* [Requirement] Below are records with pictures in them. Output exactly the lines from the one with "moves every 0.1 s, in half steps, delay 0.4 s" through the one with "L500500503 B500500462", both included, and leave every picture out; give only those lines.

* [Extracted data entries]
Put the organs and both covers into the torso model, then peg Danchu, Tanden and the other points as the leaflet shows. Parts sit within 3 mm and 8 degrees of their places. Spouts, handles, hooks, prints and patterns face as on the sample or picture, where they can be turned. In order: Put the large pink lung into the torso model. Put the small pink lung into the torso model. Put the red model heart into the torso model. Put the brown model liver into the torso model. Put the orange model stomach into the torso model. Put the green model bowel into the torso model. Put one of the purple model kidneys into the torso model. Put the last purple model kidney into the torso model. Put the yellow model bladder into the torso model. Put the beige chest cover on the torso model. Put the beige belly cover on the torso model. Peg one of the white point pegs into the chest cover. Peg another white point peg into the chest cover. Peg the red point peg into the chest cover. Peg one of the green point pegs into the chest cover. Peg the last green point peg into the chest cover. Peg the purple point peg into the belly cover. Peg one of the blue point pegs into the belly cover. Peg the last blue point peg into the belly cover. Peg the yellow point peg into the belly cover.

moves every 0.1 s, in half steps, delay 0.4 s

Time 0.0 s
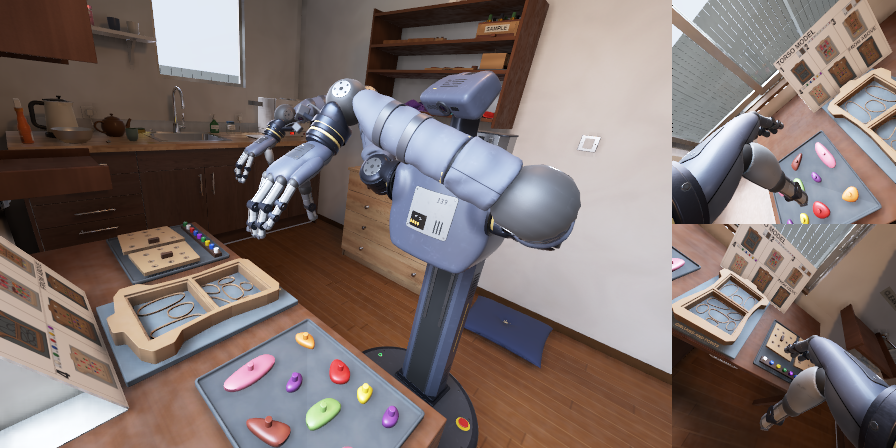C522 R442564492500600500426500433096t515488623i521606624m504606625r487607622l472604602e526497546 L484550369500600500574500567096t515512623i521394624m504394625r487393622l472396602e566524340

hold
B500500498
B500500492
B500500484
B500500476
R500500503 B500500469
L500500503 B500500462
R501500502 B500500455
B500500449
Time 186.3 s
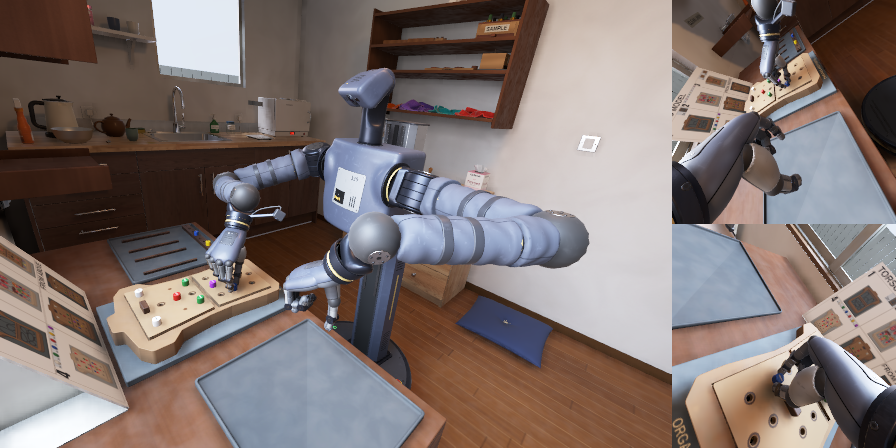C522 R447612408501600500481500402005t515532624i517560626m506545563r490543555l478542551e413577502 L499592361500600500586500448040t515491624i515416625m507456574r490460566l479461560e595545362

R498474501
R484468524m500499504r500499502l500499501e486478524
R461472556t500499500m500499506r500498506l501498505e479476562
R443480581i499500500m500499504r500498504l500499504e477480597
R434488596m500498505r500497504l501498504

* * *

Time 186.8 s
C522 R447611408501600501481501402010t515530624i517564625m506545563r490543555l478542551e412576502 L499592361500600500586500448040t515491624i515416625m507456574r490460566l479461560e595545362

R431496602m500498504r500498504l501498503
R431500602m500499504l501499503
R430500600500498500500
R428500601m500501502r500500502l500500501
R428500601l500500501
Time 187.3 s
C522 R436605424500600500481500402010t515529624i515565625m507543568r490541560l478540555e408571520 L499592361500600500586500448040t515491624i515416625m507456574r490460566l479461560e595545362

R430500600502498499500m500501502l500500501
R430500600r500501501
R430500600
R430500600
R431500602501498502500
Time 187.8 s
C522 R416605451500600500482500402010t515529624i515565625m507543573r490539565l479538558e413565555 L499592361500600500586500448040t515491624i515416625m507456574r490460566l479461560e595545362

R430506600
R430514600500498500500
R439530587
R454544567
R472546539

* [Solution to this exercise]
moves every 0.1 s, in half steps, delay 0.4 s

Time 0.0 s
C522 R442564492500600500426500433096t515488623i521606624m504606625r487607622l472604602e526497546 L484550369500600500574500567096t515512623i521394624m504394625r487393622l472396602e566524340

hold
B500500498
B500500492
B500500484
B500500476
R500500503 B500500469
L500500503 B500500462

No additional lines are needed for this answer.